I stomp hard on his sternum. Something cracks. Carter howls. “That’s all?” I repeat. “You messed with the wrong guys.”

Snot bubbles out of Carter’s nose, and he sniffs loudly. “Please,” he all but sobs. “It wasn’t my idea; I can take you to Owen, you can deal with him.”

Furious, I spit right in his disgusting, cowardly face.

“Do you know what your problem is, Carter?” I ask him. My gun never wavers in its aim at his forehead. He shakes his head. “Your problem isn’t that you’re a bad shot and a rookie on the bike. Your problem is, you messed with shit you shouldn’t have messed with. And worst of all, you’re a little bitch willing to sell out your guys at the first sign of trouble.”

I cock my gun and aim it at his head. He sobs brokenly. “A real biker knows loyalty to the club is to the death. I’m going to do you that favor now, even though you don’t deserve it.”

Carter’s eyes flick behind me, tearful and pleading. It’s not his expression that stops me, but the direction of his gaze. I turn and follow, and he’s looking right at Bailey. Bailey, who’s watching us with her arms wrapped around herself, an unreadable expression on her face. She looks so small and vulnerable, but she hasn’t turned away. She’s watching my brutality with a blank, unwavering gaze.

And right then, I know. I know if I do this, I’m going to lose her. That she’ll say she can get over it, but the spray of his blood and brain matter is going to play on the back of her eyelids forever, and eventually it’s going to drive her away. Maybe that would be for the best, in the end. Being with me, even in passing, isn’t safe. And I’d do anything to keep Bailey safe. But I can’t bring myself to make her witness this, to know what it looks like when I kill.

I sigh heavily as I turn back to Carter, put the safety back on, and holster my gun. His gaze darts around hummingbird-quick, like he’s still waiting for the shot, for the trick.
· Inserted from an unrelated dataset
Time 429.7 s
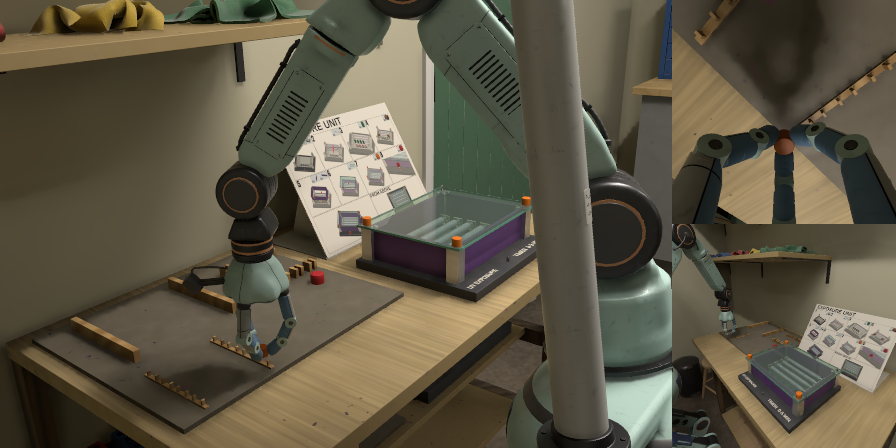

“You owe the lady your life,” I tell him, and nod at Bailey. She nods back, just once, but something in me loosens at the gesture.

“Now, you’re going to do as I tell you. You’re going to haul your sorry carcass out of here, and you’re going to call your boys. And every last goddamn one of your sons of bitches is going to get the fuck out of my town.” I pause to make sure he’s listening, and he nods. “You have twenty-four hours before I change my mind, and when I do, I’m going to rain hellfire down on you. Do I make myself clear?”
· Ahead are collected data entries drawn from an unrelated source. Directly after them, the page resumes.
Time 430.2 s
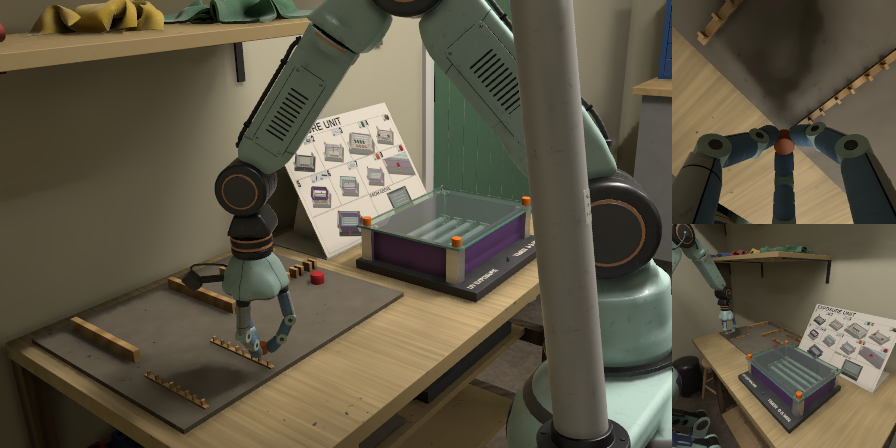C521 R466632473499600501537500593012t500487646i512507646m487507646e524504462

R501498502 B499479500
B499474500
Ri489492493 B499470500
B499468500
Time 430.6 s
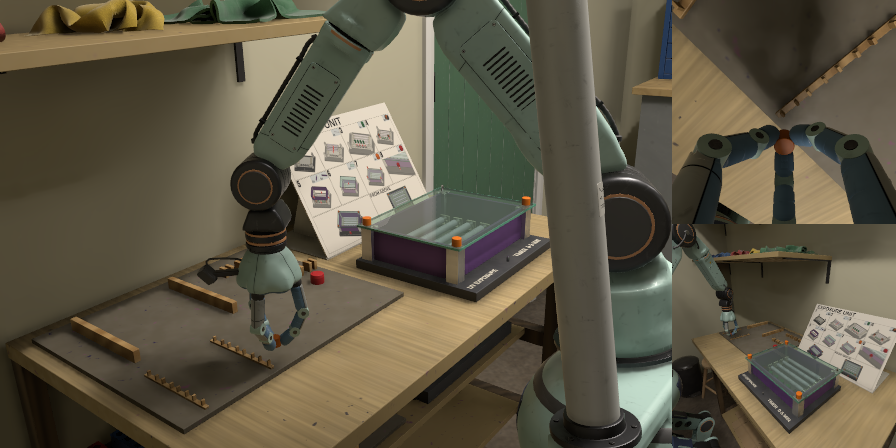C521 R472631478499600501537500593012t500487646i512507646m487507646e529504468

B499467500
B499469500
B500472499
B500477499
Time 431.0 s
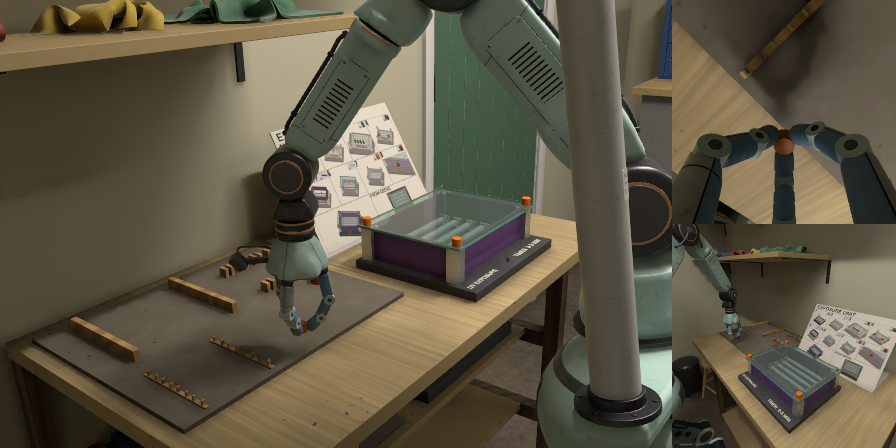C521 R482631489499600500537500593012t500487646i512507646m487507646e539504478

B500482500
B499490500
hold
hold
He nods again, and I kick at his ribs. “I said, do I make myself clear?”

“Yes, sir,” he chokes out.

“Good.”

With that, I stoop to retrieve his gun from a pile of moldering leaves. I tuck the piece in my jacket pocket and turn my back on Carter without another word. I gave him my mercy, but the rest of it is his problem.
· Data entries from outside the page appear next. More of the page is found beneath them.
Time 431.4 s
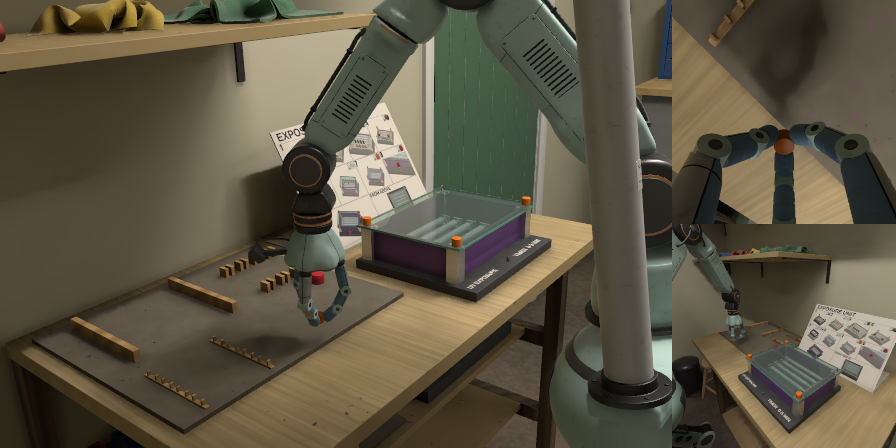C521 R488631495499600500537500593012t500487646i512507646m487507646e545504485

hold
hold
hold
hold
I walk back to Bailey, who’s trembling from the cold and the adrenaline. The rain’s let up, but she’s still soaked through. Behind me, I can hear the rustling sounds of Carter getting to his feet and stumbling into the forest.

“You let him live,” she says wonderingly, cutting her eyes to watch his retreat. I don’t bother looking. Everything I want to look at is right in front of me.

I can’t lie to her, say that I’ve changed my ways. She knows who I am, what I’m like. She knows I’ll never turn my back on the Slayers. “I didn’t want you to have to see that,” I say instead.

She accepts that as an answer, because she takes my hand. It’s cold and clammy. I struggle out of my wet jacket and drape it over her shoulders, like I did the night we met. It doesn’t offer much by way of warmth, but seeing her in my jacket after the ordeal of today settles something in me. She offers me a watery smile and clutches it closer around her.

Hand in hand, we pick our way back through the forest to the road. The wet gravel of the shoulder crunches under our feet. We don’t look at each other, but she doesn’t let go of my hand. I retrieve my bike and help her onto the back. When I first saw her, I wondered what she would look like on the back of my bike. Even soaking wet and shivering, she looks good, but the answer to my question has proved so much more dangerous than either of us could have imagined.

I get on the bike, and Bailey wraps her arms around me without hesitation. Feeling her there settles something in me. It somehow just feels right.

“Take me home, Zeke,” Bailey says. So I do.